In an embodiment, an operation may be performed through the second revised-Swin transformer block 450 on the tensor on which the patch merging 440 has been performed. In an embodiment, the operation of the second revised-Swin transformer block 450 may be performed in the same manner as the operation in the first revised-Swin transformer block 430.

In an embodiment, patch merging 460 may be performed on a plurality of second patches included in the tensor passing through the second revised-Swin transformer block 450. In an embodiment, when a patch obtained by merging the second patches 511 is referred to as a third patch 521, the third patch 521 may be generated by combining a plurality of second patches. In an embodiment, the number of pixels included in the third patch 521 may be greater than the number of pixels included in the second patch 511. Horizontal and vertical sizes of the third patch 521 may be greater than horizontal and vertical sizes of the second patch 511.

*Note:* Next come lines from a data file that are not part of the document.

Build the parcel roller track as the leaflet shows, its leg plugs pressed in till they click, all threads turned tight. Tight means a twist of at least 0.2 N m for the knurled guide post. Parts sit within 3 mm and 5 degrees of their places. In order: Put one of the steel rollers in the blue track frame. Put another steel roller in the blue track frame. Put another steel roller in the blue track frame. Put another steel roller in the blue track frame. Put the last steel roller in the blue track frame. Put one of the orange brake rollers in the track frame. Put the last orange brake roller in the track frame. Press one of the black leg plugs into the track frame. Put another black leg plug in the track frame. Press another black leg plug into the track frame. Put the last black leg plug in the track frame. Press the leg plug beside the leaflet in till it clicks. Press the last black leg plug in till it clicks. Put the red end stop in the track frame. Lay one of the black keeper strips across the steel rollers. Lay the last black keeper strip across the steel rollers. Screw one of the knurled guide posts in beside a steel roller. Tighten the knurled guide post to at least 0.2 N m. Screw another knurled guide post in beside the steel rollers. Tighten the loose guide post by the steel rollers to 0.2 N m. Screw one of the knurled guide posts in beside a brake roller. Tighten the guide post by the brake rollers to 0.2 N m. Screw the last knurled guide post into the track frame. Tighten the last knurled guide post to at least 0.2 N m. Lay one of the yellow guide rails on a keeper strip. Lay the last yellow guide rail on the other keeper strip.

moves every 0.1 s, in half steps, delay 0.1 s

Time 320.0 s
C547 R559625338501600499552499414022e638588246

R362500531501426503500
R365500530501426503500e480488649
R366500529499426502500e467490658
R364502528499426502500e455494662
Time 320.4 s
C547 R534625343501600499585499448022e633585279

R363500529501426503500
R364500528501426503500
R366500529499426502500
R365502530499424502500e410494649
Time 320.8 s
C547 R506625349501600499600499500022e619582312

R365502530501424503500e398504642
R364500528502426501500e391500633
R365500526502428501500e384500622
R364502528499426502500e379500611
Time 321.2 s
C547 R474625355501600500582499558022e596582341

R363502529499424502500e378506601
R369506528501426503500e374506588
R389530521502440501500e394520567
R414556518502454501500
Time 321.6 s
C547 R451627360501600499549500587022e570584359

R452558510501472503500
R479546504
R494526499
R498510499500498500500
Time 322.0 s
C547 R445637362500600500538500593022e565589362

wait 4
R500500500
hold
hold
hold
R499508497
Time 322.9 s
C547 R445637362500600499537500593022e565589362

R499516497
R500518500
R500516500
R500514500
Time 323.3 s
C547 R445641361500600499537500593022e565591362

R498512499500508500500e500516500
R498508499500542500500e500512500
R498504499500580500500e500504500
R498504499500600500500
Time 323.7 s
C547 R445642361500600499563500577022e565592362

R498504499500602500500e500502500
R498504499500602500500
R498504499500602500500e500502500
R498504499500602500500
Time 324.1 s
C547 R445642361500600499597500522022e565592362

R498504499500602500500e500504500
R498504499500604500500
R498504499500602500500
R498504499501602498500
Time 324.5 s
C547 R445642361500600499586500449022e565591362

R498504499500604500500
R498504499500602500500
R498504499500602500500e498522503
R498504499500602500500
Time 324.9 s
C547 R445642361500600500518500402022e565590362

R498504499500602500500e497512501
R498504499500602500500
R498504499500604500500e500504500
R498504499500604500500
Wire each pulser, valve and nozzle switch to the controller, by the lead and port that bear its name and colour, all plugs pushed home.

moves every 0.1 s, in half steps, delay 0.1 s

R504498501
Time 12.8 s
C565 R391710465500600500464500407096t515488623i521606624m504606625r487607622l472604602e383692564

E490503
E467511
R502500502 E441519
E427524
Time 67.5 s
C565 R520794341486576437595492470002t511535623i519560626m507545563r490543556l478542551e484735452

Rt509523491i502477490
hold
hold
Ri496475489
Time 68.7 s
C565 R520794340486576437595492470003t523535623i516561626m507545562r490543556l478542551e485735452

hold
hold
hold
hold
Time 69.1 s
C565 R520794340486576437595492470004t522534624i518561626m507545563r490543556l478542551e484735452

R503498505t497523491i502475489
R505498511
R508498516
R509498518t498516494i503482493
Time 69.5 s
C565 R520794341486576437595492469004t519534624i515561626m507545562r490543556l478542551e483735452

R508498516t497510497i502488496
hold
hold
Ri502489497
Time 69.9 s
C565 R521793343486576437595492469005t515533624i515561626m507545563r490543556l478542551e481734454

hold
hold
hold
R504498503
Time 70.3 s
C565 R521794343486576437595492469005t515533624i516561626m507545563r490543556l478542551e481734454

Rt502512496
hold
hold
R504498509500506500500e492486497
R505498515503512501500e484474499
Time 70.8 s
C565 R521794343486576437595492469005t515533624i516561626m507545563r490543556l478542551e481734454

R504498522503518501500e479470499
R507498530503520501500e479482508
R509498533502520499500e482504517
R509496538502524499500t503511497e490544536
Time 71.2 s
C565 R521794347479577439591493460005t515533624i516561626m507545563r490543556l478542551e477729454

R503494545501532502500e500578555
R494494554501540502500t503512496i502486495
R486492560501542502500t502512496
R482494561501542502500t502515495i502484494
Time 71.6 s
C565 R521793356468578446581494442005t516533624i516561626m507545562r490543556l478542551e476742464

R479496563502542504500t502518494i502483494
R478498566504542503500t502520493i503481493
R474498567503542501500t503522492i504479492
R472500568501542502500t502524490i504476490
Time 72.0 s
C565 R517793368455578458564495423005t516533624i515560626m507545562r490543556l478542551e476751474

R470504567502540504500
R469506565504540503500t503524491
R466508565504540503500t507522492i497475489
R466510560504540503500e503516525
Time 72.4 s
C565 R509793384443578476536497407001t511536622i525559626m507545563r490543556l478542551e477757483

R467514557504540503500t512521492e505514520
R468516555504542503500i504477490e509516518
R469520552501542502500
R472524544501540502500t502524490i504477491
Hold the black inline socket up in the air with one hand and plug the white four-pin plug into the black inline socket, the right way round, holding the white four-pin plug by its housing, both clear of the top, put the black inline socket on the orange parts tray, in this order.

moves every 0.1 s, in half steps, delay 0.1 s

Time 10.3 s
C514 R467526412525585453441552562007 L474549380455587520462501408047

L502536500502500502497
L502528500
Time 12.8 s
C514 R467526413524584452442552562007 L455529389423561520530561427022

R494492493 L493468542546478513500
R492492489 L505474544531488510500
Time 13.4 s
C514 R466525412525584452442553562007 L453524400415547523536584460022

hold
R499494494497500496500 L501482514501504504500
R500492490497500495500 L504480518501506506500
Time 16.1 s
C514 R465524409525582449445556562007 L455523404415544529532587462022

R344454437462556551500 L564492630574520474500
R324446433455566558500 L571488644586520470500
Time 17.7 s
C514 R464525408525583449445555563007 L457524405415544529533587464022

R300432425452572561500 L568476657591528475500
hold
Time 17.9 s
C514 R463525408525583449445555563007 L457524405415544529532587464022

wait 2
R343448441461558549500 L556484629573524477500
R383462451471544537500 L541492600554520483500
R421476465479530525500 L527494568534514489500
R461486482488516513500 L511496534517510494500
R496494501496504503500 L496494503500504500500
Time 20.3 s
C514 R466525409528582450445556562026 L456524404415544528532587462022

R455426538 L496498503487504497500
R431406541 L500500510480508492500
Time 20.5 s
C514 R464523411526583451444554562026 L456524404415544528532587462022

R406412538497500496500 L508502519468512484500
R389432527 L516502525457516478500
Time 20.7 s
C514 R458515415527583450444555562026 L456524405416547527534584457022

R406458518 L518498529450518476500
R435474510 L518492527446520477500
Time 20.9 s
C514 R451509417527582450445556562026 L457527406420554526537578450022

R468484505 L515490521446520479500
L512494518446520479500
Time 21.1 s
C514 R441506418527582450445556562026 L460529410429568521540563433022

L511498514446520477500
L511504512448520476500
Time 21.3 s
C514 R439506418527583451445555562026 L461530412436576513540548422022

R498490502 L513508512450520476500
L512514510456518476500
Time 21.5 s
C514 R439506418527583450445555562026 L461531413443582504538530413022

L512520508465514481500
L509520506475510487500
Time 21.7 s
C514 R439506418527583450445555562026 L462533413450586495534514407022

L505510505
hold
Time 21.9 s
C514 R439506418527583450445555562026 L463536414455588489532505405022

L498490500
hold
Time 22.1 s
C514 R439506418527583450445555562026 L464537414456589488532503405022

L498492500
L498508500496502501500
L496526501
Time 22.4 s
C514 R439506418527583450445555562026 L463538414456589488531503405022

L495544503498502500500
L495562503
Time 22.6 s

In an embodiment, an operation may be performed through the third revised-Swin transformer block 470 on the tensor on which the patch merging 440 has been performed. In an embodiment, the operation of the third revised-Swin transformer block 470 may be performed in the same manner as the operation in the first revised-Swin transformer block 430.

In an embodiment, patch merging 480 may be performed on a plurality of third patches included in the tensor passing through the third revised-Swin transformer block 470. In an embodiment, when a patch obtained by merging the third patches 521 is a fourth patch, the fourth patch may be generated by combining a plurality of second patches. In an embodiment, the number of pixels included in the fourth patch may be greater than the number of pixels included in the third patch 521. Horizontal and vertical sizes of the fourth patch may be greater than horizontal and vertical sizes of the third patch 521.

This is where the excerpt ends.